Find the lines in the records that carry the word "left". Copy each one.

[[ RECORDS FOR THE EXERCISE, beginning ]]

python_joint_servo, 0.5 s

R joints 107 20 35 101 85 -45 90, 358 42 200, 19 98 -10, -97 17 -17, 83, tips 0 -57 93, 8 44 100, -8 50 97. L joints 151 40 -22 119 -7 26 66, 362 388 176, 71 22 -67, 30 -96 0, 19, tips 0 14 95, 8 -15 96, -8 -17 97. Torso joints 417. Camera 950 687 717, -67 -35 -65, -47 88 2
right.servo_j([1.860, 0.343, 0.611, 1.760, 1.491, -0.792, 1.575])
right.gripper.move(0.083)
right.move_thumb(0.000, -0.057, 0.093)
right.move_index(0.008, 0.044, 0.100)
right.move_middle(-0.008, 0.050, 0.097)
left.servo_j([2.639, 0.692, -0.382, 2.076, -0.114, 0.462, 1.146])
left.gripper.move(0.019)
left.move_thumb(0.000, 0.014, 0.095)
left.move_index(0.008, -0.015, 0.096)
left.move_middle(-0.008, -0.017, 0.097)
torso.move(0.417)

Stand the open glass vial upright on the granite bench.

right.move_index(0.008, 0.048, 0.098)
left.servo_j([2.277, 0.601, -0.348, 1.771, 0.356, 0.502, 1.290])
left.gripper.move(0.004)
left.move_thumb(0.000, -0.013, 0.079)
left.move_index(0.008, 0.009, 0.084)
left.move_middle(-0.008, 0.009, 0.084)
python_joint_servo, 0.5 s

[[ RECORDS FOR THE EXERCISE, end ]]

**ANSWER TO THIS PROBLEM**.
left.servo_j([2.639, 0.692, -0.382, 2.076, -0.114, 0.462, 1.146])
left.gripper.move(0.019)
left.move_thumb(0.000, 0.014, 0.095)
left.move_index(0.008, -0.015, 0.096)
left.move_middle(-0.008, -0.017, 0.097)
left.servo_j([2.277, 0.601, -0.348, 1.771, 0.356, 0.502, 1.290])
left.gripper.move(0.004)
left.move_thumb(0.000, -0.013, 0.079)
left.move_index(0.008, 0.009, 0.084)
left.move_middle(-0.008, 0.009, 0.084)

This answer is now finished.